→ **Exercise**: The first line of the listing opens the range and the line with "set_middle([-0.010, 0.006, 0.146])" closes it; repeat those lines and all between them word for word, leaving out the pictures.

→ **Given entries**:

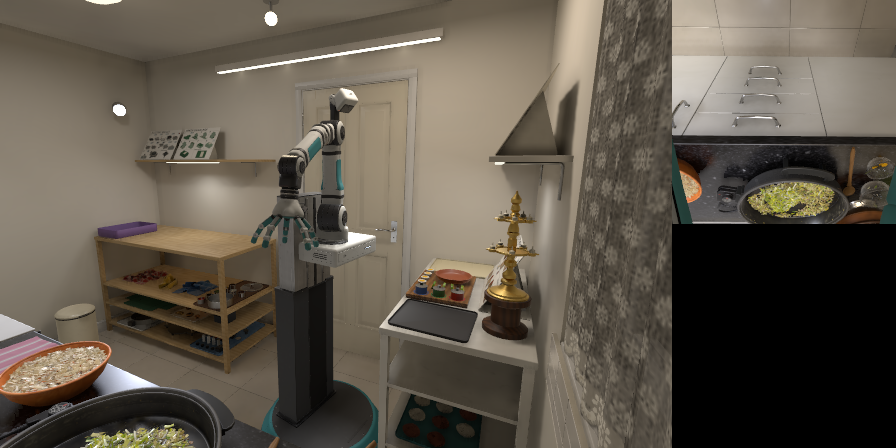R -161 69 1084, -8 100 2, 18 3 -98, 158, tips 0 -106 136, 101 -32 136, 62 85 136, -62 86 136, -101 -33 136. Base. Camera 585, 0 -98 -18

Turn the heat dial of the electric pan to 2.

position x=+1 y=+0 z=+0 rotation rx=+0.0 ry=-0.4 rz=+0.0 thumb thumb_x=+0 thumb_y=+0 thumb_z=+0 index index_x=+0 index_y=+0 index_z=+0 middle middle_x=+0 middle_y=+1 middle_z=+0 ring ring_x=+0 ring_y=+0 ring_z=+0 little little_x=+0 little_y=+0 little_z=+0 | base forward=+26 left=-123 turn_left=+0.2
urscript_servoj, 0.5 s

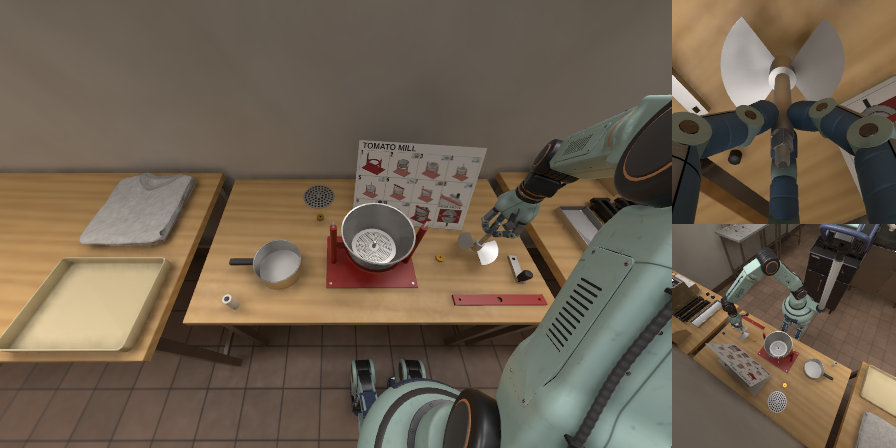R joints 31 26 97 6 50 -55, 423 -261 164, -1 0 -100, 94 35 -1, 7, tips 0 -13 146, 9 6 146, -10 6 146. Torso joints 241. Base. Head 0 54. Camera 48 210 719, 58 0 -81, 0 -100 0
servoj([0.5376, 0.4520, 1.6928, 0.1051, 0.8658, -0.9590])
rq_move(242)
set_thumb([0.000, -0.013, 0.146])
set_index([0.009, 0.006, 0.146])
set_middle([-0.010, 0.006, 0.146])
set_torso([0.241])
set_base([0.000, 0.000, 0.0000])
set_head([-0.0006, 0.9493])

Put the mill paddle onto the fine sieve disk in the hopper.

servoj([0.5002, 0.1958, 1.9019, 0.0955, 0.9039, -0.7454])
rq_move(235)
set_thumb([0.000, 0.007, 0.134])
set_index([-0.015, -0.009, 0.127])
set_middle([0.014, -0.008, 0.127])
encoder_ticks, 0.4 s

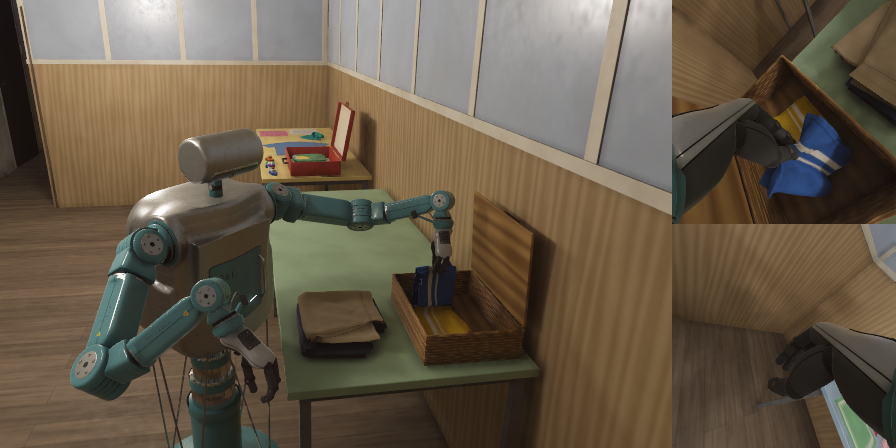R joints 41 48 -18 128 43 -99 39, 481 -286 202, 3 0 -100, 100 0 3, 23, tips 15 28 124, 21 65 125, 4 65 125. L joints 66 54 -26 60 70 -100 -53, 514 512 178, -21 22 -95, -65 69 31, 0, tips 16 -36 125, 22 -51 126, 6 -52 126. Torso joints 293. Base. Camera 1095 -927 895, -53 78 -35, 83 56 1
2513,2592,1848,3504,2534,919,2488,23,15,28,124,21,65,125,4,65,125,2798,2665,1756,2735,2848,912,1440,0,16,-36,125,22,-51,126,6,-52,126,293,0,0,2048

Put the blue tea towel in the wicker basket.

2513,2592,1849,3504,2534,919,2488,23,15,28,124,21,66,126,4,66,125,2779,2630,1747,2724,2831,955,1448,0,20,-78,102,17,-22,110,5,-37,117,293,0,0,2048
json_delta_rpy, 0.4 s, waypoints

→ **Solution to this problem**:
R -161 69 1084, -8 100 2, 18 3 -98, 158, tips 0 -106 136, 101 -32 136, 62 85 136, -62 86 136, -101 -33 136. Base. Camera 585, 0 -98 -18

Turn the heat dial of the electric pan to 2.

position x=+1 y=+0 z=+0 rotation rx=+0.0 ry=-0.4 rz=+0.0 thumb thumb_x=+0 thumb_y=+0 thumb_z=+0 index index_x=+0 index_y=+0 index_z=+0 middle middle_x=+0 middle_y=+1 middle_z=+0 ring ring_x=+0 ring_y=+0 ring_z=+0 little little_x=+0 little_y=+0 little_z=+0 | base forward=+26 left=-123 turn_left=+0.2
urscript_servoj, 0.5 s

R joints 31 26 97 6 50 -55, 423 -261 164, -1 0 -100, 94 35 -1, 7, tips 0 -13 146, 9 6 146, -10 6 146. Torso joints 241. Base. Head 0 54. Camera 48 210 719, 58 0 -81, 0 -100 0
servoj([0.5376, 0.4520, 1.6928, 0.1051, 0.8658, -0.9590])
rq_move(242)
set_thumb([0.000, -0.013, 0.146])
set_index([0.009, 0.006, 0.146])
set_middle([-0.010, 0.006, 0.146])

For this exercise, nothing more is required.